Malditos domingos

en

Ahora que me ha abandonado la tristeza
y se ha mudado a un paisaje más alegre que el que le puedo ofrecer,
creo que puedo contaros lo poco que he aprendido
en este viaje que me lleva, por lo visto, a ninguna parte.
Sigo mirando por las ventanillas con la esperanza de verte,
que no se quita nunca, ya lo sabes,
aunque sé que no estás,
sé a ciencia cierta que tus cartas se perdieron
como la nota en la estación de Casablanca.

Así que una de las cosas que he aprendido
es a rendirme por dentro.
A enmascarar esta huida hacia delante
como una sucesión de triunfos
que esconden unos sueños polvorientos y abandonados.

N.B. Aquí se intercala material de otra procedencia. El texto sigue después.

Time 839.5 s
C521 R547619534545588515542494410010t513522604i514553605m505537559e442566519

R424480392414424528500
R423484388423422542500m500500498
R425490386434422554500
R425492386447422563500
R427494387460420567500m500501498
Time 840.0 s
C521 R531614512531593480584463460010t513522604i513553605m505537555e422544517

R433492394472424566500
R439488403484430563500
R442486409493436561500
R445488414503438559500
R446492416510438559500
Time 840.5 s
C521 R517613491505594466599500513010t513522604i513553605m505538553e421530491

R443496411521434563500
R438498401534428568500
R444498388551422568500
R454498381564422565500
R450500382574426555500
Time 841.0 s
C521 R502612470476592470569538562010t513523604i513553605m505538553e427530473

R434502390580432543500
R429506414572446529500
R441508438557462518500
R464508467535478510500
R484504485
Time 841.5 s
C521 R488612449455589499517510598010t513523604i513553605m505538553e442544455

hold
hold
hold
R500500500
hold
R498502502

Vicarios, advenedizos, usurpadores.
Que te echo de menos aunque me empeñe en negarlo,
que por dentro me arrepiento de cada paso que he dado.

También he aprendido a dormir por las noches
sin mirar a la cara a los fantasmas
de los amigos que quedaron por el camino.

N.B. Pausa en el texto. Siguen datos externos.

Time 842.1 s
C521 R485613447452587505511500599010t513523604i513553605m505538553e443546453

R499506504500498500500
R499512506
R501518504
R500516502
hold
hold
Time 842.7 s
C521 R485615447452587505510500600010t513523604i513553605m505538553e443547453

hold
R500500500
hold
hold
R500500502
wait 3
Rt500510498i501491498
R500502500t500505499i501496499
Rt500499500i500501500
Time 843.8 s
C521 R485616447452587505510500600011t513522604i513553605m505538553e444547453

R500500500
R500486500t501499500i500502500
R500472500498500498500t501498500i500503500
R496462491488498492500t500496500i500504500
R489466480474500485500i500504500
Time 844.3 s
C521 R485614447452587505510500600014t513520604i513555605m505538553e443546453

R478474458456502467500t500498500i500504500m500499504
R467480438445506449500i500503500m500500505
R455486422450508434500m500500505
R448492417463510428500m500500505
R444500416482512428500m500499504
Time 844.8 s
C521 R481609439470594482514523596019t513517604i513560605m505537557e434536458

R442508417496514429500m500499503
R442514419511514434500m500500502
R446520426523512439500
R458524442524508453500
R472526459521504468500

Quizá he aprendido que no es tan malo rendirse.
En cierto modo, todos lo hacemos todos los días
en mayor o menor medida.
Pero a veces tu ausencia pesa más de lo debido,
o seré yo que no me he curado de los sueños de la infancia
y busco, todavía, a Peter Pan para que me lleve de la mano.

He aprendido poco, lo reconozco,
y reconozco que debo vivir con lo aprendido.
Pero en noches como esta tengo fuego en los ojos, en el alma,
y mis manos se siente vacías
si no acarician tu pelo
si no tocan tus hombros
si no recorren tu espalda.

Por eso me falta aprender, en cierto modo,
a no echarte de menos,
a quererme más.
A rendirme del todo y para todo,
a no esperar más que rutina, tristeza y pequeñas cosas que el viento arrastra.

Pero aún sigo sin aceptar esta derrota,
sigo sin dejarte del todo.
Sigo sujetando el cable que me separa del olvido
con la esperanza de que un día llames, o te llame,
y nos perdamos en la noche para siempre.